Before this question came, Haley had said, “America does not seek to leave the Council but we seek to re-establish the Council’s legitimacy”.
Specifically, the American administration wants three changes.
It wants changes in the elections “so countries are forced to make their case for membership based on their records not their promises” and also keep the “world’s worst human rights abusers” out of membership.
Secondly, the secret ballot must be replaced with open voting so those who support human rights violators would “show their faces”.
Thirdly, and most emphasized by the US is the removal of agenda item 7—human rights in Palestine and other occupied Arab territories—which is a permanent feature in every Council session calling it “the scandalous provision that singles out Israel for automatic criticism”. It is “the central flaw” that turns the HRC into an “organization overwhelmed by political agenda”, Indian-origin diplomat said, and that “there is no legitimate human rights reason for this agenda item to exist”.
Since its creation, there have been 70 resolutions against Israel and only seven against Iran. It is an attempt to give “an international stamp of approval to the anti-Semitic BDS (Boycott, Divestment, Sanctions) movement”. It would be appropriate to have agenda items against Iran, Syria and North Korea, Haley said. Claims against Israel could still be brought under agenda item four, just as claims can be brought there against any other country, the US suggested. Having a permanent agenda item at the Council against Israel –with its “strong” human rights record”—is like having an agenda item against the US, the UK, Canada or France. “More appropriate” would be to have an agenda item against Iran, Syria or North Korea.
The top US diplomat called these changes “minimum necessary to resuscitate the Council”.
“The Human Rights Council must change. If it fails to change then we must pursue the advancement of human rights outside of the council,” she warned.
The US had boycotted discussions under agenda item 7 in the last HRC session in March.
“As an expression of our deeply-held conviction that this bias must be addressed in order for the Council to realize its legitimate purpose, the United States decided not to attend the Council’s Item Seven General Debate session,” said a press release from the US’ Secretary of State office.

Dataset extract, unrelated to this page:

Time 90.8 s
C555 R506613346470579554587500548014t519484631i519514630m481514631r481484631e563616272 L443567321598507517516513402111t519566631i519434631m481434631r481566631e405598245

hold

Haley’s statements made the UN and governments further nervous after Trump’s recent announcement of withdrawal from the Paris climate accord that was reached after tough negotiations with 195 countries, and accommodating American interests.
The former South Carolina governor lashed out at the Council accusing it from suffering from a “credibility deficit”—a term used by former UN Secretary General Kofi Annan—an “awful lot like the discredited” the Human Rights Commission, the predecessor of HRC.
“It reinforces our growing suspicion that the HRC is not a good investment of our time, money and national prestige,” she said.
More than half of the Council members fail to meet basic human rights standards as measured by Freedom House, Haley accused, specifically mentioning Venezuela, Cuba, China, Burundi and Saudi Arabia. That Cuba “uses” its membership in the Council to appear as a supporter of human rights rather than a violator is a “reversal of the truth that would make George Orwell blush”.
“In case after case, it has been a forum for politics, hypocrisy, and evasion – not the forum for conscience that its founders envisioned,” Haley said.
Earlier in the day, in a statement at the opening session of the HRC, Haley said that “the United States is looking carefully at this Council and our participation in it”.
The American politician-turned-diplomat in her Geneva speeches made several references to Venezuela: in her statement to the HRC, a side-event at the HRC hosted by the US on human rights situation in Venezuela and in her speech at the Graduate Institute of Geneva.
“The US is always going to be strong on human rights,” she said.
“America did not invent these rights (rights to life, liberty and pursuit of happiness), God did,” she stated.